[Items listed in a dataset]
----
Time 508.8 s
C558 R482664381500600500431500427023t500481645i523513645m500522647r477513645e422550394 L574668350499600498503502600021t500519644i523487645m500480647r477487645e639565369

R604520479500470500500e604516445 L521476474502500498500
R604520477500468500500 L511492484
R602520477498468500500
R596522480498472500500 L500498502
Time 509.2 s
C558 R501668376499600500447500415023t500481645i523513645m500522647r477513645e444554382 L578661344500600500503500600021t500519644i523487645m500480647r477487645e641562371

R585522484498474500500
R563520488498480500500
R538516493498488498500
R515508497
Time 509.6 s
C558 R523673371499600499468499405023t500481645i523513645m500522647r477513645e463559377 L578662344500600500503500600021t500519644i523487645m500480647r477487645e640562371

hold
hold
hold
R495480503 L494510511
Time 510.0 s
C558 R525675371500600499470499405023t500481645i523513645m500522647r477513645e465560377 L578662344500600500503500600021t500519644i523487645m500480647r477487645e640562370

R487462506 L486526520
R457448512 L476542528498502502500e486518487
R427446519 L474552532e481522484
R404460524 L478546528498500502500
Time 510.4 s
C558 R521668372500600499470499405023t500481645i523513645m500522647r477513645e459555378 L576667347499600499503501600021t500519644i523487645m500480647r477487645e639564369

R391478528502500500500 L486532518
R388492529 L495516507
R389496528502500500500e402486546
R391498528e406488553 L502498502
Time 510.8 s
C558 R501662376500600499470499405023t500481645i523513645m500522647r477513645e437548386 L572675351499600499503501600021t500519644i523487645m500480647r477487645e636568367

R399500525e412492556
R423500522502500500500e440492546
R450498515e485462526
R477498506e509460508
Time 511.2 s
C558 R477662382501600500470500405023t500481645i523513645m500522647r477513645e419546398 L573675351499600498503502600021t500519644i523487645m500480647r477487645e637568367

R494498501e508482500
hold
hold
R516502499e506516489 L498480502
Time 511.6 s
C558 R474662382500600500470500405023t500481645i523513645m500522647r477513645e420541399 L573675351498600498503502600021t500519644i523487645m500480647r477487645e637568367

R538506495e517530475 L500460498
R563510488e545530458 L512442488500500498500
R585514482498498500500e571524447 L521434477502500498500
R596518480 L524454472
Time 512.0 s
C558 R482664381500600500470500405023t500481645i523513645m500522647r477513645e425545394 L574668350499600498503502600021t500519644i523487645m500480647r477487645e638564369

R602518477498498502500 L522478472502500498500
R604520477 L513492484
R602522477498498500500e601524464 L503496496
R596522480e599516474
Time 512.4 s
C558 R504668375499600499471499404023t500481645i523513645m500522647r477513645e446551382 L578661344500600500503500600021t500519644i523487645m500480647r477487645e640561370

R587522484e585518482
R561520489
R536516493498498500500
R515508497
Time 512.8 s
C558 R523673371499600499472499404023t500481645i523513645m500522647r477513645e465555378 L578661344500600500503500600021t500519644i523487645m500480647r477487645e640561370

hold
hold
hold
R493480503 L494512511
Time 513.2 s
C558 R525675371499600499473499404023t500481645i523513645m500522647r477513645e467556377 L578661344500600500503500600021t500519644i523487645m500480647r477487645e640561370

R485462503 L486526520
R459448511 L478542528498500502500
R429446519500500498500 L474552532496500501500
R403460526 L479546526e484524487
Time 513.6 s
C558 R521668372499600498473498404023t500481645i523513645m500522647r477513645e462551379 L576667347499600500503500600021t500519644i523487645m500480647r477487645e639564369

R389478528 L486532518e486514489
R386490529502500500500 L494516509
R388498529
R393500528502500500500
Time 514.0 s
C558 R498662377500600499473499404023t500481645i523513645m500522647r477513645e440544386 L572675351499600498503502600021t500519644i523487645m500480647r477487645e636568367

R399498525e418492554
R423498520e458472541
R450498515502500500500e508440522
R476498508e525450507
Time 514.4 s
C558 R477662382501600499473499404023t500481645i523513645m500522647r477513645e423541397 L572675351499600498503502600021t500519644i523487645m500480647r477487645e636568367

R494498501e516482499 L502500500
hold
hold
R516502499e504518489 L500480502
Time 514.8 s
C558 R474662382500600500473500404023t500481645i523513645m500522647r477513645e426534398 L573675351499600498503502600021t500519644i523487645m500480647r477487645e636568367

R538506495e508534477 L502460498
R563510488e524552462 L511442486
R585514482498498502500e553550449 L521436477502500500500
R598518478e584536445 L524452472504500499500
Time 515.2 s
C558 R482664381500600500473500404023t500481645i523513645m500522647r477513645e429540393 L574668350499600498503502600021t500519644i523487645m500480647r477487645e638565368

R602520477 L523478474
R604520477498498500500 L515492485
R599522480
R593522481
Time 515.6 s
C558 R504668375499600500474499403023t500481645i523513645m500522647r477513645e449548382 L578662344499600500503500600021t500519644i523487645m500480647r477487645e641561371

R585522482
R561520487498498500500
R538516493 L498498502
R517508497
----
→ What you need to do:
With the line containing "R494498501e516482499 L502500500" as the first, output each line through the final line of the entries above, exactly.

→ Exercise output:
R494498501e516482499 L502500500
hold
hold
R516502499e504518489 L500480502
Time 514.8 s
C558 R474662382500600500473500404023t500481645i523513645m500522647r477513645e426534398 L573675351499600498503502600021t500519644i523487645m500480647r477487645e636568367

R538506495e508534477 L502460498
R563510488e524552462 L511442486
R585514482498498502500e553550449 L521436477502500500500
R598518478e584536445 L524452472504500499500
Time 515.2 s
C558 R482664381500600500473500404023t500481645i523513645m500522647r477513645e429540393 L574668350499600498503502600021t500519644i523487645m500480647r477487645e638565368

R602520477 L523478474
R604520477498498500500 L515492485
R599522480
R593522481
Time 515.6 s
C558 R504668375499600500474499403023t500481645i523513645m500522647r477513645e449548382 L578662344499600500503500600021t500519644i523487645m500480647r477487645e641561371

R585522482
R561520487498498500500
R538516493 L498498502
R517508497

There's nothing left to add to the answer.